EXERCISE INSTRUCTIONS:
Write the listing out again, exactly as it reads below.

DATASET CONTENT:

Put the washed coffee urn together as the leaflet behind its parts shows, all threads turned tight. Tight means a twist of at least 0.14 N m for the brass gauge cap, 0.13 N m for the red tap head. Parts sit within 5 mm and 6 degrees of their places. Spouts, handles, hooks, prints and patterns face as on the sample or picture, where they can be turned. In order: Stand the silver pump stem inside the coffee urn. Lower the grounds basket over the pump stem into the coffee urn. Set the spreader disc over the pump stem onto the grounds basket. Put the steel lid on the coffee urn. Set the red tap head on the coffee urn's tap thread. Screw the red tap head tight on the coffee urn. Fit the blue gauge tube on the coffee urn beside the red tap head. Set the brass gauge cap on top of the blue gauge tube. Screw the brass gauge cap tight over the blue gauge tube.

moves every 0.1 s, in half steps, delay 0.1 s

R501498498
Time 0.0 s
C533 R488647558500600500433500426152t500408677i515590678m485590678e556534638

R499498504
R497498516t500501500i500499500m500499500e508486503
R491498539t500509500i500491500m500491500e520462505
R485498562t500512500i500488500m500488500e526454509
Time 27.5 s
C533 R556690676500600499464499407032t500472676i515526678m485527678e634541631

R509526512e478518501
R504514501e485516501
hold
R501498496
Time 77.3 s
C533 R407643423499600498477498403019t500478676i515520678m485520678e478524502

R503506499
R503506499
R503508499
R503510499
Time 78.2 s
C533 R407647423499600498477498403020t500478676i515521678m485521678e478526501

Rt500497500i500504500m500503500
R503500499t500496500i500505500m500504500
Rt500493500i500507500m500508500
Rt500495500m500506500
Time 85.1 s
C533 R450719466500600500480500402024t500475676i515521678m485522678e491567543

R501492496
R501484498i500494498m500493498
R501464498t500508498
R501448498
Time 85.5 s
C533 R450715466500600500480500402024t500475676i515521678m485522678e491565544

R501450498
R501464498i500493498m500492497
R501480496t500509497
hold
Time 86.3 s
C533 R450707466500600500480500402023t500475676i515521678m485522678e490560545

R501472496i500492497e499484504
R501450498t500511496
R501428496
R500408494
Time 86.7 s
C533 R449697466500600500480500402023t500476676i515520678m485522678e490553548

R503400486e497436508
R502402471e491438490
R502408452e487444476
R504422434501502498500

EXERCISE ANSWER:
Put the washed coffee urn together as the leaflet behind its parts shows, all threads turned tight. Tight means a twist of at least 0.14 N m for the brass gauge cap, 0.13 N m for the red tap head. Parts sit within 5 mm and 6 degrees of their places. Spouts, handles, hooks, prints and patterns face as on the sample or picture, where they can be turned. In order: Stand the silver pump stem inside the coffee urn. Lower the grounds basket over the pump stem into the coffee urn. Set the spreader disc over the pump stem onto the grounds basket. Put the steel lid on the coffee urn. Set the red tap head on the coffee urn's tap thread. Screw the red tap head tight on the coffee urn. Fit the blue gauge tube on the coffee urn beside the red tap head. Set the brass gauge cap on top of the blue gauge tube. Screw the brass gauge cap tight over the blue gauge tube.

moves every 0.1 s, in half steps, delay 0.1 s

R501498498
Time 0.0 s
C533 R488647558500600500433500426152t500408677i515590678m485590678e556534638

R499498504
R497498516t500501500i500499500m500499500e508486503
R491498539t500509500i500491500m500491500e520462505
R485498562t500512500i500488500m500488500e526454509
Time 27.5 s
C533 R556690676500600499464499407032t500472676i515526678m485527678e634541631

R509526512e478518501
R504514501e485516501
hold
R501498496
Time 77.3 s
C533 R407643423499600498477498403019t500478676i515520678m485520678e478524502

R503506499
R503506499
R503508499
R503510499
Time 78.2 s
C533 R407647423499600498477498403020t500478676i515521678m485521678e478526501

Rt500497500i500504500m500503500
R503500499t500496500i500505500m500504500
Rt500493500i500507500m500508500
Rt500495500m500506500
Time 85.1 s
C533 R450719466500600500480500402024t500475676i515521678m485522678e491567543

R501492496
R501484498i500494498m500493498
R501464498t500508498
R501448498
Time 85.5 s
C533 R450715466500600500480500402024t500475676i515521678m485522678e491565544

R501450498
R501464498i500493498m500492497
R501480496t500509497
hold
Time 86.3 s
C533 R450707466500600500480500402023t500475676i515521678m485522678e490560545

R501472496i500492497e499484504
R501450498t500511496
R501428496
R500408494
Time 86.7 s
C533 R449697466500600500480500402023t500476676i515520678m485522678e490553548

R503400486e497436508
R502402471e491438490
R502408452e487444476
R504422434501502498500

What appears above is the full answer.